Ffmpeg will copy most of the settings, but I do often specify the bit rate, since ffmpeg occasionally doubles it unnecessarily. This would just be "q:v "(variable), or "b:v "(constant). It's possible to also run multiple filters; put a comma between each filter statement.

$ ffmpeg -i foo.mp4 -vf "filter1","filter2" -c:a copy output.mp4

saturation

This great video (1:08), 2020, describes color saturation.

$ ffmpeg -i foo.mp4 -vf "eq=saturation=1.5" -c:a copy output.mp4

speed changes

1. slow entire, or either end of clip (+1 render)

The same video shows slow motion.

$ ffmpeg -i foo.mp4 -filter:v "setpts=2.0*PTS" -c:a output.mp4
OR
$ ffmpeg -i foo.mp4 -vf "setpts=2.0*PTS" output.mp4

Sometimes the bitrate is too low on recode. Eg, ffmpeg is likely to choose around 2,000Kb if the user doesn't specify a bitrate. Yet if there's water in the video, it will likely appear jerky below a 5,000Kb bitrate...

$ ffmpeg -i foo.mp4 -vf "setpts=2.0*PTS" -b 5M output.mp4

2. slowing a portion inside a clip (+2 render)

Complicated. If we want to slow a 2 second portion of a 3 minute normal-speed clip, but those two seconds are not at either end of the clip, then ffmpeg must slice-out the portion, slow the portion (+1 render), then concatenate the pieces again (+1 render). Also, since the single clip temporarily becomes more than one clip, a filter statement with a labeling scheme is required. It's covered here. It can be covered in a single command, but it's a big one.

Suppose we slow-mo a section from 10 through 12 seconds in this clip. The slow down adds a few seconds to the output video.

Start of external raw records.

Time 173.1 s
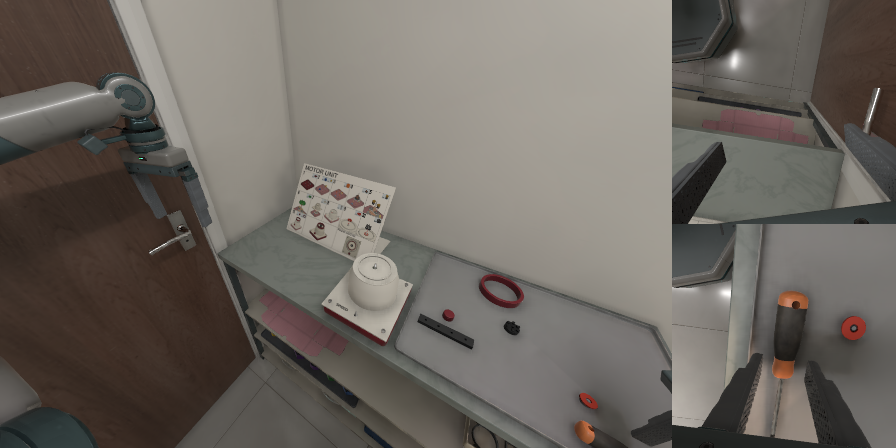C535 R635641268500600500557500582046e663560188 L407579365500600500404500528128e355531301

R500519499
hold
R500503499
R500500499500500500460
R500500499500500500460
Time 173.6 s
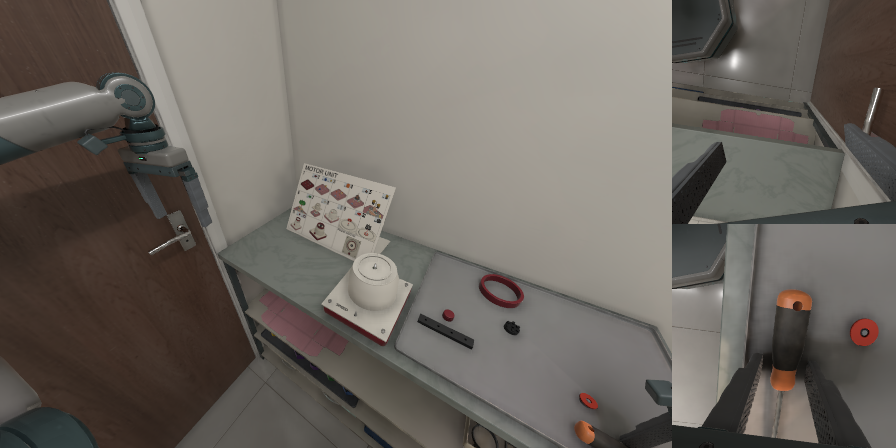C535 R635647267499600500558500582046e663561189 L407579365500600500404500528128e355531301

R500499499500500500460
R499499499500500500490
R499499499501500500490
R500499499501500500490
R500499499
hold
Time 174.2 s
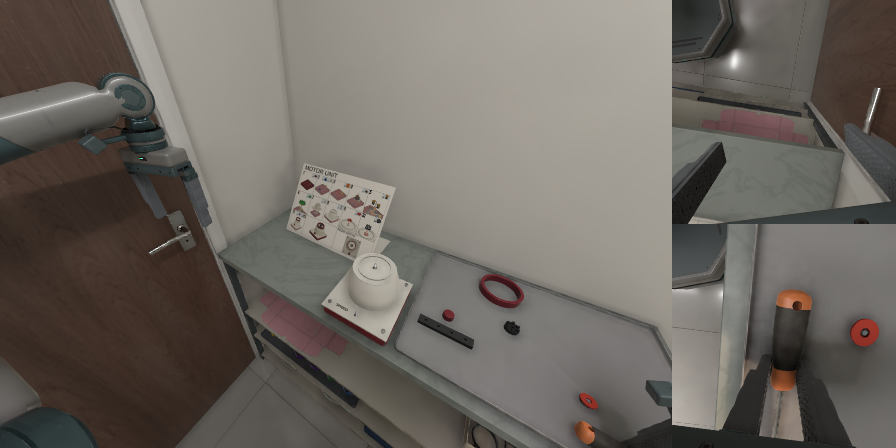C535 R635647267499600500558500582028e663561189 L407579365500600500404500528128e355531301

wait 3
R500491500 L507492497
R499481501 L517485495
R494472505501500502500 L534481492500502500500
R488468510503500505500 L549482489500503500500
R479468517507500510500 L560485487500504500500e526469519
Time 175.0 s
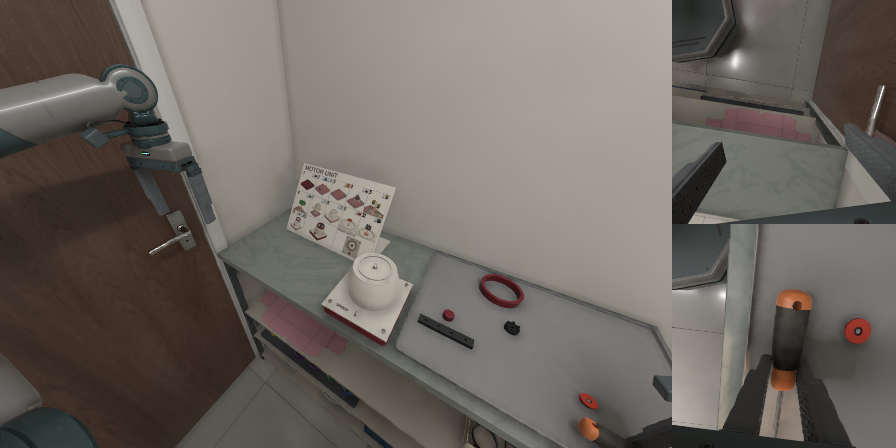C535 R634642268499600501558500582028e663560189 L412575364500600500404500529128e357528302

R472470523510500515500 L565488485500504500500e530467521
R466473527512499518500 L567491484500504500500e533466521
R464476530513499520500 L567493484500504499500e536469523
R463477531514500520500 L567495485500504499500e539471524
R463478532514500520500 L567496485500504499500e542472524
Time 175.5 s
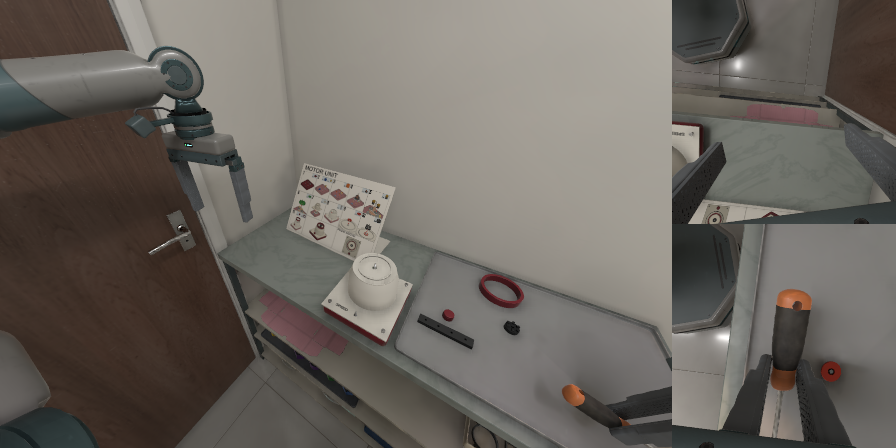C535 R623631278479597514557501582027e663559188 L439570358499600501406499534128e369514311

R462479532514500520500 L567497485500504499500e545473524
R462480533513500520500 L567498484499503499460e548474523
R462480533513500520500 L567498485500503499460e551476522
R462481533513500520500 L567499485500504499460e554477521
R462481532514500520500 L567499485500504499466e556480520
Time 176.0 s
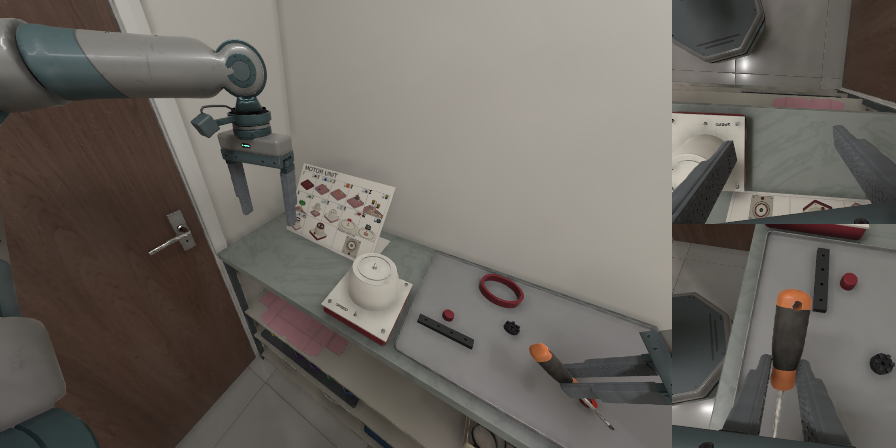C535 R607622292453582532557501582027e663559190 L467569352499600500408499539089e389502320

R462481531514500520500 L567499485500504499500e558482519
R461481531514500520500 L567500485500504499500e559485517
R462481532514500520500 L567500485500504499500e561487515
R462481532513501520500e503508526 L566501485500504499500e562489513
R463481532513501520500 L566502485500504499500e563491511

$ ffmpeg -i foo.mp4 -filter_complex "[0:v]trim=0:10,setpts=PTS-STARTPTS[v1];[0:v]trim=10:12,setpts=2*(PTS-STARTPTS)[v2];[0:v]trim=12,setpts=PTS-STARTPTS[v3];[v1][v2][v3] concat=n=3:v=1" output.mp4

supporting documents

Because of the large number of command flags and commands necessary for even a short edit, we can benefit from making a text file holding all the commands for the edit, or all the text we are going to add to the screen, or the script for TTS we are going to add, and a list of sounds, etc. With these three documents we end up sort of storyboarding our text. Finally, we might want to automate the edit with a Python file that runs through all of our commands and calls to TTS and labels.

basic concatenation txt

Without filters, file lists (~17 into video) are the way to do this with jump cuts.

python automation

Python ffmpeg scripts are a large topic requiring a separate post; just a few notes here. A relatively basic video 2015,(2:48) describing Python basics inside text editors. The IDE discussion can be lengthy also, and one might want to watch this2020, (14:06), although if you want to avoid running a server (typically Anaconda), you might want to run a simpler IDE (Eric, IDLE,), PyCharm, or even avoid IDE's2019,(6:50). Automating ffmpeg commands with Python doesn't require Jupyter since the operations just occur on one's desktop OS, not inside a browser.

considerations

We want to have a small screen of us talking about a larger document or some such and not just during recording
  • we want the small screen PiP to always be on top :: use -alwaysontop flag
  • we'd like to be able to move it
  • we'd like to make it smaller than 320x240
link: ffplay :: more settings

small screen

$ ffplay -f video4linux2 -i /dev/video0 -video_size 320x240
OR
$ ffplay -i /dev/video0 -alwaysontop -video_size 320x240
...then to keep it always on top

commands

The CLI commands run long. This is because ffmpeg defaults run high. Without limitations inside the commands, ffmpeg pulls 60fps, h264(high), at something like 127K bitrate. Insanely huge files. For a screencast, we're just fine with
  • 30fps
  • h264(medium)
  • 1K bitrate
flag note
 b:v4Kb if movement in the PiP is too much, up this
 fx11grab must be followed immediately with a second option "i", and eg, "desktop" this will also bring h264 codec
 framerate30. Some would drop it to 25, but I keep with YouTube customs even when making these things. Production level would be 60fps
 b:v1M if movement in the PiP is too much, up this
Skype1-1, MicroSoft data collection for the US Govt

video4linux2

This is indespensable for playing one's webcam on the desktop, but it tends to default to highest possible framerates (14,000Kbs), and to a 640x480 window-size though the latter is resizeable. The thing is, it's unclear whether this is due to the vidoe4linux2 codec settings, or upon the ffplay which uses it. So is there a solid configuration file to reset these? This site does show a file to do this.

scripting

You might want to run a series of commands.The key issue is figuring the chaining. Do you want to start 3 programs at once, one after the other, one after the other as each one finishes, one after the other with the input of the prior program as the input for the next?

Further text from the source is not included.